In review, cardiac involvement secondary to F tularensis in other reported cases most frequently involves the native valve. A 2016 summary of cases lists four cases of infective endocarditis secondary to this organism: two cases affecting the native aortic valve, one affecting the native mitral valve, and one affecting the atrial portion of a patient's permanent pacemaker. Vegetations can be large, even in the setting of prosthetic material. Of these mentioned cases, a 1-cm vegetation was associated with a patient's atrial pacemaker lead, and the entirety of the patient's device was subsequently removed. All other patients were successfully treated with extended courses of antibiotics alone (either 28 or 42 days in total). Still other case reports have described prosthetic joint infection with isolates of F tularensis., Treatment in both cases involved removal of infected prosthetic joints. Finally, three case reports to date detail cases of myocarditis caused by F tularensis. This disease manifestation appears to be clinically unrecognized before the first description of tularemia-associated myocarditis, in 2010.

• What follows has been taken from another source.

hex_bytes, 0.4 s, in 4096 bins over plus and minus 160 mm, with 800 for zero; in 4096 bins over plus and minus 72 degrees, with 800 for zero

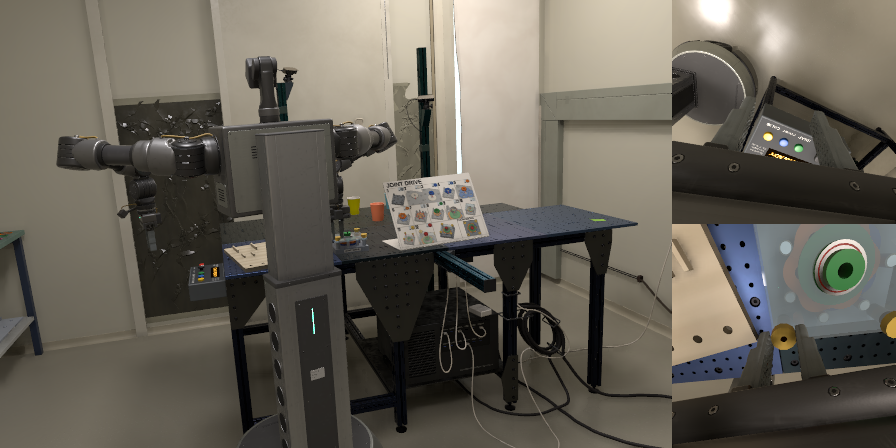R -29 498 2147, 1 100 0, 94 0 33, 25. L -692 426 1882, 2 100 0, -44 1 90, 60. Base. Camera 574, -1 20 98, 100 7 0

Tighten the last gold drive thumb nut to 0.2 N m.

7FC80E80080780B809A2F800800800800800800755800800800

In our patient's case, echocardiographic data helped provide a unifying diagnosis, informed the decision to pursue medical therapy, and later allowed monitoring and evaluation of function of the patient's bioprosthetic valve. At the time of presentation, TTE and three-dimensional transesophageal echocardiography satisfied a major Duke criterion with discovery of prosthetic vegetation. The authors then completed a more exhaustive search for an underlying infectious organism, given a higher index of suspicion for infective endocarditis. In previously published cases, it appears that early use of TTE data, often before positive serologic data become available, aids in the diagnosis of infective endocarditis. Although few cases of tularemia-associated endocarditis exist, it would appear that echocardiographic data play an important role in helping establish this diagnosis. However, few, if any, conclusions can be drawn regarding key echocardiographic characteristics that might suggest the presence of tularemia-associated infective endocarditis.

In a broader review of this bacterium, there are two main subspecies of F tularensis: F tularensis tularensis, which is more virulent and is more prevalent in North America, and F tularensis holarctica, which is found throughout the northern hemisphere. Transmission occurs by sustaining a bite from an arthropod vector (e.g., ticks, flies, mosquitoes), handling infected animals or their feces, or inhalation or ingestion of contaminated soil, water, or plants. Additionally, transmission has been reported after exposure from domesticated dogs and cats., Large outbreaks are not characteristic of this zoonosis.

Mainstays of therapy against F tularensis include aminoglycosides, tetracyclines, and quinolones, and antibiotic treatment considerations are more comprehensively addressed in other publications. For our patient, it is plausible that treatment with doxycycline (before the reported hospitalization) affected the yield of the bacterium in culture.

More frequent syndromes of tularemia include ulceroglandular, glandular, oculoglandular, pharyngeal, typhoidal, and pneumonic subtypes. Our patient's presentation appears to have started with transmission via tick bite, resulting in the ulceroglandular subtype of disease, which would have then provided a nidus for hematologic spread and subsequent seeding of the patient's bioprosthetic valve. A key component that contributed to successful care of this patient was maintaining a high index of suspicion for F tularensis in the correct clinical context. Echocardiographic imaging then helped further refine this suspicion and aided in achieving this highly unusual diagnosis.

Conclusion

The bacterium F tularensis can cause infective endocarditis, including device or prosthesis infection. This case highlights some of the challenges in arriving at this diagnosis and the role of modern echocardiographic imaging aiding prompt diagnosis. Overall, this patient's presentation contributes to our understanding of this exceedingly rare clinical entity.